An apparatus configured to provide just-in-time synonym handling, and related systems, methods, and computer-readable media, are disclosed. The apparatus includes a first cache comprising a translation lookaside buffer (TLB) and a hit/miss block. The first cache is configured to form a miss request associated with an access to the first cache and provide the miss request to a second cache. The miss request comprises a physical address provided by the TLB and miss information provided by the hit/miss block. The first cache is further configured to receive, from the second cache, previously-stored metadata associated with an entry in the second cache. The entry in the second cache is associated with the miss request. The first cache may further include a synonym detection block, which is configured to identify a cache line in the first cache for invalidation based on the previously-stored metadata received from the second cache

Description

    BACKGROUND I. Field of the Disclosure
  • The technology of the disclosure relates generally to synonym handling in cache memories, and specifically to just-in-time synonym handling for a virtually-tagged cache memory.
  • II. Background
  • Microprocessors may conventionally include cache memories (for instructions, data, or both) in order to provide relatively low-latency storage (relative to a main memory coupled to the microprocessor) for information that may be used frequently during processing operations. Such caches may be implemented in multiple levels, having differing relative access latencies and storage capacities (for example, L0, L1, L2, and L3 caches, in some conventional designs). In order to more efficiently use the storage capacity of a cache, the cache may be addressed (tagged) by virtual address, rather than by physical address. This means that the processor may perform a lookup in such a cache directly with an untranslated virtual address (instead of first performing a lookup of the virtual address in a translation lookaside buffer, or TLB, for example, to determine a physical address), and thus, cache lookups may be relatively lower latency where implemented by virtual address (since the TLB lookup is not part of the access path).

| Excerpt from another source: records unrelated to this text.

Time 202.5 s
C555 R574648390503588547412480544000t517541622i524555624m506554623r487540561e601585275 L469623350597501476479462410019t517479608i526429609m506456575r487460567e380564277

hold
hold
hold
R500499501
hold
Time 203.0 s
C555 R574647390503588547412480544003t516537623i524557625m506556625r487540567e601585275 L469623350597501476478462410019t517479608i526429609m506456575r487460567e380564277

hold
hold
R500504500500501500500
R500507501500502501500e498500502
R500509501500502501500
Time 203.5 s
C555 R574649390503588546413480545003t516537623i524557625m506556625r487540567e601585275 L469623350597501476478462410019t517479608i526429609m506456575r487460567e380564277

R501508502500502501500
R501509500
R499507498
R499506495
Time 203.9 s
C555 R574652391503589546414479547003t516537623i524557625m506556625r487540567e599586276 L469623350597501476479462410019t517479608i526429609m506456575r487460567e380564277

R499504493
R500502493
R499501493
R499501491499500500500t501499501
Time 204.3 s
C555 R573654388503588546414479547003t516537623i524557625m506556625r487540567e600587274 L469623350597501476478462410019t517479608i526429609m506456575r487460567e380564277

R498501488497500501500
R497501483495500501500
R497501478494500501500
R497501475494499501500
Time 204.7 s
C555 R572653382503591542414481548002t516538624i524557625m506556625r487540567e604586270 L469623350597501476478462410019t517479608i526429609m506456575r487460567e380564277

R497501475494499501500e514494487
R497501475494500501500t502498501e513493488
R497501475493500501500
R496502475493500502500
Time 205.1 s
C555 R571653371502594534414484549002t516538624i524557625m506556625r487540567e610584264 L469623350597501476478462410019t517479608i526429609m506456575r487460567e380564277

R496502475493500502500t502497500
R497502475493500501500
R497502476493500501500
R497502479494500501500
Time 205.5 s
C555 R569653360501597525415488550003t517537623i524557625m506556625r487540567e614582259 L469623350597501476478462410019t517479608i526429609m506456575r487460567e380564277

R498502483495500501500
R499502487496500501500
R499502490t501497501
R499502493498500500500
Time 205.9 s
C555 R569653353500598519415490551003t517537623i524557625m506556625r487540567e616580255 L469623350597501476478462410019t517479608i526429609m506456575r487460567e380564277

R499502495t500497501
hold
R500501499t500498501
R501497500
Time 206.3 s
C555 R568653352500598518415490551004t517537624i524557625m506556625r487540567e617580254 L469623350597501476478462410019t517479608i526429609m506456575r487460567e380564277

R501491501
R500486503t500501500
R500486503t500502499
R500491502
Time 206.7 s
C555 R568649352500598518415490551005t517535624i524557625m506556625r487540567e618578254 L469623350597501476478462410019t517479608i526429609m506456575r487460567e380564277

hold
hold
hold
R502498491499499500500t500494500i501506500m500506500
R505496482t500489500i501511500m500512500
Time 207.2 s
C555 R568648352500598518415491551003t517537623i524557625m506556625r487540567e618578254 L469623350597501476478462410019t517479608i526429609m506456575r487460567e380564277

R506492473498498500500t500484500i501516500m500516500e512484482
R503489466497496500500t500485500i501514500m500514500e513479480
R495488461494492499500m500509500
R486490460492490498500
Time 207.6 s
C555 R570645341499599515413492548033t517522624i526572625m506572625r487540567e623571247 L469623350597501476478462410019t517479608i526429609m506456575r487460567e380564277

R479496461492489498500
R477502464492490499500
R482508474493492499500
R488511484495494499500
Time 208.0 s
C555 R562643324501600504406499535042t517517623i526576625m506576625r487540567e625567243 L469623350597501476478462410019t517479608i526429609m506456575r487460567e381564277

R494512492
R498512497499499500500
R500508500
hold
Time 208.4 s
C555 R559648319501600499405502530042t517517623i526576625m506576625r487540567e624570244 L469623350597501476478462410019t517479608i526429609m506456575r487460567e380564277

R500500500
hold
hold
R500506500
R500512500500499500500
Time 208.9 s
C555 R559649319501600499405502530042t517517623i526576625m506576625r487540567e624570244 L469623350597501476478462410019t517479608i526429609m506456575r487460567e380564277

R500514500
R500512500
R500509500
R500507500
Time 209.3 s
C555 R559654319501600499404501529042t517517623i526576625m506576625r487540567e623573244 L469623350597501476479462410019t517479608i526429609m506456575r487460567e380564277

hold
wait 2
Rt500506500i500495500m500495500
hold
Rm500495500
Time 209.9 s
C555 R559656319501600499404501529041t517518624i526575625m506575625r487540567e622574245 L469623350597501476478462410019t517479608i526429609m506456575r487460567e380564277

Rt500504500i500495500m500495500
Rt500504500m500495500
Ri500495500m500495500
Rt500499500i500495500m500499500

  • However, if virtual addresses are used as tags for the cache, the possibility arises that two different virtual addresses that nevertheless translate to the same physical address may be stored in the cache at the same time. Such multiple copies are referred to as aliases or synonyms, and their presence can degrade cache performance. In the case of read performance from the cache, the presence of synonyms can degrade performance by taking up extra cache lines that could otherwise be used to store virtual addresses that translate to unique physical addresses, which means that less useful data can be stored in the cache at any time. In the case of write performance to the cache, the presence of synonyms can degrade performance by causing undesirable behavior or errors. If the writes to the different virtual addresses (but which point to the same physical address) are not tracked properly, the state of a program being executed on the processor may become indeterminate, since one virtual address expects the previous data to be stored at that physical location when performing a read, while a write to a second virtual address pointing to the same physical address has changed the underlying data.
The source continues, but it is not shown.